El primer aeropuerto que funciona totalmente con energía solar está en la India

No está en Estados Unidos ni en China; tampoco en un emirato árabe, generalmente célebres por sus fantásticos equipamientos. No, el primer aeropuerto del mundo que funciona totalmente con energía solar se halla en la India y es el Nedumbassery de Cochin, en el estado de Kerala.

Esta infraestructura, pionera en el país por funcionar como una empresa limitada con participaciones de sociedades de otras naciones y un mínimo porcentaje estatal, se encuentra a una treintena de kilómetros de la ciudad de Kochi (o Cochin). Se trata de un lugar muy turístico, de ahí que sea un aeropuerto internacional con importante tráfico aéreo: opera casi un millar de vuelos semanales y tiene capacidad para acoger incluso al Airbus A380.
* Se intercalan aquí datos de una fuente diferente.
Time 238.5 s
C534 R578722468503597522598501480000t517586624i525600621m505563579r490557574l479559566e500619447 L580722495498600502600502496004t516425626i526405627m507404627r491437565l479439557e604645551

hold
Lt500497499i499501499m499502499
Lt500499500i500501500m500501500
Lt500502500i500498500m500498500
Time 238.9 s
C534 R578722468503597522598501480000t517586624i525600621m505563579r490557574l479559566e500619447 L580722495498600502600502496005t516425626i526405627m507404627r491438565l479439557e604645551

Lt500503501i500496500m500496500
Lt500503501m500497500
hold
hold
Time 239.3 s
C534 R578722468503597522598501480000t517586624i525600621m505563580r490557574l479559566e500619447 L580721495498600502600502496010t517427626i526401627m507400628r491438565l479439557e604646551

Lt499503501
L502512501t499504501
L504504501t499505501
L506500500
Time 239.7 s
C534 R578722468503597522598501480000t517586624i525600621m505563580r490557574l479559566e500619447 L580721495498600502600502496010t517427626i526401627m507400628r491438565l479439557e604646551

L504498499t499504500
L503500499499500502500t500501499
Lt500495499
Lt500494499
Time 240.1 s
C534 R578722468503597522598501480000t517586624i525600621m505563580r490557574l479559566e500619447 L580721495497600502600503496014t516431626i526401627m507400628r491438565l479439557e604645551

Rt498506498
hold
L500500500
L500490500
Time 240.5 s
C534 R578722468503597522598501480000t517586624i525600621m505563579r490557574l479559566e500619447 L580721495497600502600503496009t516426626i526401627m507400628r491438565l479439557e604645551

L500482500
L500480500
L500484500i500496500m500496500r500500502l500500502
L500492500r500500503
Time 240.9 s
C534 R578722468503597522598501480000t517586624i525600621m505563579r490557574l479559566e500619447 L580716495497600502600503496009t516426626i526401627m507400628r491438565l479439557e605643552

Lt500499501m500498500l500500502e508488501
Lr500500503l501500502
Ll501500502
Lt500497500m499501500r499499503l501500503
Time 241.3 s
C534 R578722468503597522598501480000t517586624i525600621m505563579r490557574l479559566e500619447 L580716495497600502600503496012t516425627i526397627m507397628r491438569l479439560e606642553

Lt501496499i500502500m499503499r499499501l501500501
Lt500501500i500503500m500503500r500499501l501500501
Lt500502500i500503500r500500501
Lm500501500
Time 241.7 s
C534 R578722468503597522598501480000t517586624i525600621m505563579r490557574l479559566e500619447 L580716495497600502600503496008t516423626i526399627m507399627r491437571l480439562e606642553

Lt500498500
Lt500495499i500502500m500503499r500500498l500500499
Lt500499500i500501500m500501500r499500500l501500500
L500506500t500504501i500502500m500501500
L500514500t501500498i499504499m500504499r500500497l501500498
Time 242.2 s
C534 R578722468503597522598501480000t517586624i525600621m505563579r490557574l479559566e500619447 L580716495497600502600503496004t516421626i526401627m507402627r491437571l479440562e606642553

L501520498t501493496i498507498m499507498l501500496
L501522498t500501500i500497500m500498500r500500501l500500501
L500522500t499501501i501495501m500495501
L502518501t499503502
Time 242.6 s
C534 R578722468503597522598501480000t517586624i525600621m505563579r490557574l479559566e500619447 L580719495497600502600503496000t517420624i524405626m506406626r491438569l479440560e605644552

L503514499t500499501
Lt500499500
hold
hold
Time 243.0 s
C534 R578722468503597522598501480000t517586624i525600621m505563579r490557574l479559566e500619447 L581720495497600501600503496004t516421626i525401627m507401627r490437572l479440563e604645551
Éste es el lugar que ya ha marcado un hito en instalaciones verdes y sostenibles, puesto que la electricidad del complejo está suministrada por 46.150 placas solares colocadas en la parte perimetral de su superficie, pegadas a las vallas de protección, un terreno originalmente previsto para futuras ampliaciones. En total, 20 hectáreas sin uso concreto hasta que fue contratada la compañía Emvee Photovoltaic Power, que en 2013 comenzó los trabajos para dotar al aeropuerto de ese sistema.

Las placas se inauguraron en 2015 y proporcionan 12 megavatios diarios, lo que permite que el complejo sea autosuficiente energéticamente, además de poder controlarlo a distancia mediante monitorización remota gracias a un sistema denominado SCADA. La inversión ascendió a algo menos de 9 millones de euros que se amortizarán en sólo un lustro.

Aparte del beneficio eléctrico directo, hay otros que podríamos definir como colaterales; es el caso del ahorro en emisiones de dióxido de carbono, calculado en torno a 300.000 toneladas métricas. Ello supone el equivalente a plantar 3 millones de árboles.

Así que ya sabemos cuál va a ser, previsiblemente, la futura fuente de electricidad para los aeropuertos; Cochin ha abierto el camino y demostrado que la cosa funciona. De hecho, la tendencia continúa: el siguiente paso parece que será el reciclaje total del agua.